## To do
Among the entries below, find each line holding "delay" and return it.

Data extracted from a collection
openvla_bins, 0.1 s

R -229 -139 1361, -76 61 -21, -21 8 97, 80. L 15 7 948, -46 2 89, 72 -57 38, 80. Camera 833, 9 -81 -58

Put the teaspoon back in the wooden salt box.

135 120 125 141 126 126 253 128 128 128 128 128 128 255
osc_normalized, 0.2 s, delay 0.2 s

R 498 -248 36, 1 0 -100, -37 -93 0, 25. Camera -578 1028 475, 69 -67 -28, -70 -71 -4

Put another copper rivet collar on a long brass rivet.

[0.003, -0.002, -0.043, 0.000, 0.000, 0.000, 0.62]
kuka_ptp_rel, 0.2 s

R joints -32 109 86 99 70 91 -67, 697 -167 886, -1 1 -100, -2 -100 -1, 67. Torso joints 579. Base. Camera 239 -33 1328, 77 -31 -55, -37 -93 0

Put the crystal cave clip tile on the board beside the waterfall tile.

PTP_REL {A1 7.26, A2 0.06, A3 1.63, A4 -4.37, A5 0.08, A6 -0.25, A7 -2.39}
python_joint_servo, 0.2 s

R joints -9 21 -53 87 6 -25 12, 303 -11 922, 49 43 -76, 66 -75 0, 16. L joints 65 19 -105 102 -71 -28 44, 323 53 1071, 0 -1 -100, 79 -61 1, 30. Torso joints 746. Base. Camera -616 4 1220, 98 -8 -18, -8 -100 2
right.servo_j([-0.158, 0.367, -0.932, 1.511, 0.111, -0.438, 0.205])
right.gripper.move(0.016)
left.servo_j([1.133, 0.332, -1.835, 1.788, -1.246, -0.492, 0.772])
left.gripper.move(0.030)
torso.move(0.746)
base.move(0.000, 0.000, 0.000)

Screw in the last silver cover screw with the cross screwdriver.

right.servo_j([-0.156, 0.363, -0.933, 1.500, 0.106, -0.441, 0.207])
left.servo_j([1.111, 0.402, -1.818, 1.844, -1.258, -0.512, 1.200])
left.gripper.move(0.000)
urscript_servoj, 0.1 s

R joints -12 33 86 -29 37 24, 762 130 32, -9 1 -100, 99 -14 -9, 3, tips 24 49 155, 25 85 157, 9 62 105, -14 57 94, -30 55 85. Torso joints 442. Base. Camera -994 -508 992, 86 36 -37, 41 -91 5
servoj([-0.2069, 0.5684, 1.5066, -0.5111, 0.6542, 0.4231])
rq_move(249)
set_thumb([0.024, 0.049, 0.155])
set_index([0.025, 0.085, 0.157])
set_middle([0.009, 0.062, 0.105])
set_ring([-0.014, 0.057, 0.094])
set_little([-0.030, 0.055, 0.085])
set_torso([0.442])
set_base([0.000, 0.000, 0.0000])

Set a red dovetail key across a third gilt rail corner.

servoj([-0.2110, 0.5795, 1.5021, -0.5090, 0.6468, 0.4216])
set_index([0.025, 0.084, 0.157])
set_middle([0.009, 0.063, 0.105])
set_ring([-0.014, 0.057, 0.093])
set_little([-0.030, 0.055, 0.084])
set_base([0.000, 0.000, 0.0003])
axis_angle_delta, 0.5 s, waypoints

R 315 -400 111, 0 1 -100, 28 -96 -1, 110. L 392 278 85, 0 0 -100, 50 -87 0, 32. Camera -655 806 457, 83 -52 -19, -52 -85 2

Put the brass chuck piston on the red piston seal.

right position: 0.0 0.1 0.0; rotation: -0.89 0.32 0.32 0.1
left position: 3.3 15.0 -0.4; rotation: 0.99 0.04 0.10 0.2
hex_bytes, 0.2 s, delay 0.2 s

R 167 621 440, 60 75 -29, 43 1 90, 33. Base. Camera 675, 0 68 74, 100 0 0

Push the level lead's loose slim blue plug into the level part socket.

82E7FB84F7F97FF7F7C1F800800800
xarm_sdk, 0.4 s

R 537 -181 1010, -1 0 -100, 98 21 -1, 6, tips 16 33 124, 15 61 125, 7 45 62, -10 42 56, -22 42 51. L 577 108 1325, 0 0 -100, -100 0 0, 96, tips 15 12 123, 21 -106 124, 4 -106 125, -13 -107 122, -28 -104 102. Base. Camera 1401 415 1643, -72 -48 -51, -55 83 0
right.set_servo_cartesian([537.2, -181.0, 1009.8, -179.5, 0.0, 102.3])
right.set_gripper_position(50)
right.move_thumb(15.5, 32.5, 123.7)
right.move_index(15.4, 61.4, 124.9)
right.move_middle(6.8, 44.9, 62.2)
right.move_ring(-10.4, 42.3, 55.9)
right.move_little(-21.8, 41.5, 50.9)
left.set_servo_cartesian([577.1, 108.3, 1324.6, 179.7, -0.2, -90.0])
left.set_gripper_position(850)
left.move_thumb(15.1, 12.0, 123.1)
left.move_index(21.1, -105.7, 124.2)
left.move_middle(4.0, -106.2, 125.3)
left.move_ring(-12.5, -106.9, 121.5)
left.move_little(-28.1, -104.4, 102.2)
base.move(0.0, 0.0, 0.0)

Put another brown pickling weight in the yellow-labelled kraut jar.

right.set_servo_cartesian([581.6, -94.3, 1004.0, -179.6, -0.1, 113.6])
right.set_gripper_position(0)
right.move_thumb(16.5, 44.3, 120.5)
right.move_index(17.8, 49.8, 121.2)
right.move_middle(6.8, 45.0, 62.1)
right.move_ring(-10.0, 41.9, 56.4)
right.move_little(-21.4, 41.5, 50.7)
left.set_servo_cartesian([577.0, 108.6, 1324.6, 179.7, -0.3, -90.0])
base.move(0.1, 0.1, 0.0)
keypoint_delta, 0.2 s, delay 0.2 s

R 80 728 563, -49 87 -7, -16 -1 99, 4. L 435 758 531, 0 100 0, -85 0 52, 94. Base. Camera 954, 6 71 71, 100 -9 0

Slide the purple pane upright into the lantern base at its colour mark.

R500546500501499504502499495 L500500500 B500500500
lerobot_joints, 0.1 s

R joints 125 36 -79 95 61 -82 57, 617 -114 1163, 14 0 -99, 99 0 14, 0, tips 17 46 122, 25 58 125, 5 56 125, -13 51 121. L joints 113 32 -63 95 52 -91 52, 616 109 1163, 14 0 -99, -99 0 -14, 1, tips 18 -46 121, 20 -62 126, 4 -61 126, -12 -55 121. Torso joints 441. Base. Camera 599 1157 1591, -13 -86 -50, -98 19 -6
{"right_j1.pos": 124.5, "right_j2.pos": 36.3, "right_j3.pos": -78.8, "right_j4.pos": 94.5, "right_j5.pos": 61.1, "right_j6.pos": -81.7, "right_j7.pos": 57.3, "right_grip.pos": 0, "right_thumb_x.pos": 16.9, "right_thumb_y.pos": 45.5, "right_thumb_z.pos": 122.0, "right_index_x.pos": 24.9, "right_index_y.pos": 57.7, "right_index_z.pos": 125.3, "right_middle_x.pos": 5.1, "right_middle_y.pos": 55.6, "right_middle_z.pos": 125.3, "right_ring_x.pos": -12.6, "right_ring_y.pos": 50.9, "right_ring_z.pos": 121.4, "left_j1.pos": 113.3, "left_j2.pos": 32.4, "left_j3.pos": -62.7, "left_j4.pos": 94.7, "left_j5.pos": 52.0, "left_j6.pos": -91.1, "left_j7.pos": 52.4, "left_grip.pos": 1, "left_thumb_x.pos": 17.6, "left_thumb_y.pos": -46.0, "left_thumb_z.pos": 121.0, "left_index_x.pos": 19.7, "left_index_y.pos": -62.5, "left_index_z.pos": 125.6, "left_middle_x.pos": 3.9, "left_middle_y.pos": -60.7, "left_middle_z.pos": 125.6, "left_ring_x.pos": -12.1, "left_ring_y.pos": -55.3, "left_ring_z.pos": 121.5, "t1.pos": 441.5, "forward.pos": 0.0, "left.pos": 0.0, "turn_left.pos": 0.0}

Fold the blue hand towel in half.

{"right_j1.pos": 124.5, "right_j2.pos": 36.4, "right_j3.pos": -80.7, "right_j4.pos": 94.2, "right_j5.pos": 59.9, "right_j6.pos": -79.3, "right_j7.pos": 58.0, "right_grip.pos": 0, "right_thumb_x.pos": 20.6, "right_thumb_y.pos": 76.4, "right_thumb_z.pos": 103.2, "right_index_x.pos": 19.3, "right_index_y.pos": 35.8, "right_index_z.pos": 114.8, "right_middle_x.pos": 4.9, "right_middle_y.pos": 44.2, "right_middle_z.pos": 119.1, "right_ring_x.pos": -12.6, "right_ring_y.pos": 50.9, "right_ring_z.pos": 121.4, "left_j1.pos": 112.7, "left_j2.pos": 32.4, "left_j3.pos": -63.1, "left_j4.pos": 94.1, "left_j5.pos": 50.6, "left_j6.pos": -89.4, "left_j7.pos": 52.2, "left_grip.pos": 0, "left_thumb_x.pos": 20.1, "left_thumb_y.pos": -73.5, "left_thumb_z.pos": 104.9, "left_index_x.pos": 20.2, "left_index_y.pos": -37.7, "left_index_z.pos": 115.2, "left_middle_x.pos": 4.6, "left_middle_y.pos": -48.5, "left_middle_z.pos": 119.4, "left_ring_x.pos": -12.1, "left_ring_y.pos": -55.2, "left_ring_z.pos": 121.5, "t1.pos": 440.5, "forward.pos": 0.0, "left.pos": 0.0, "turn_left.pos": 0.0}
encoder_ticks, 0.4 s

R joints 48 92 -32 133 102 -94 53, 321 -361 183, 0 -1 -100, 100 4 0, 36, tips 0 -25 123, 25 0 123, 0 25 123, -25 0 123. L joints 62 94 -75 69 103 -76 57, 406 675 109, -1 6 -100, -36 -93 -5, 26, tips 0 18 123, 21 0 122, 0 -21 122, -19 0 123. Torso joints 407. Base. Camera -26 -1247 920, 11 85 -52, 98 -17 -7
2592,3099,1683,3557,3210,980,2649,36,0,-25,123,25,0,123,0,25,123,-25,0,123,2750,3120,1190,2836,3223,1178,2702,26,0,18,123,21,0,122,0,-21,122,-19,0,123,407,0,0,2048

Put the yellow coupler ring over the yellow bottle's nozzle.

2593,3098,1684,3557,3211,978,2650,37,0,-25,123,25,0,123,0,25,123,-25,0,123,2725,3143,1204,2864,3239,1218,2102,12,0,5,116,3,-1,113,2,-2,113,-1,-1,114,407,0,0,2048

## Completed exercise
osc_normalized, 0.2 s, delay 0.2 s
hex_bytes, 0.2 s, delay 0.2 s
keypoint_delta, 0.2 s, delay 0.2 s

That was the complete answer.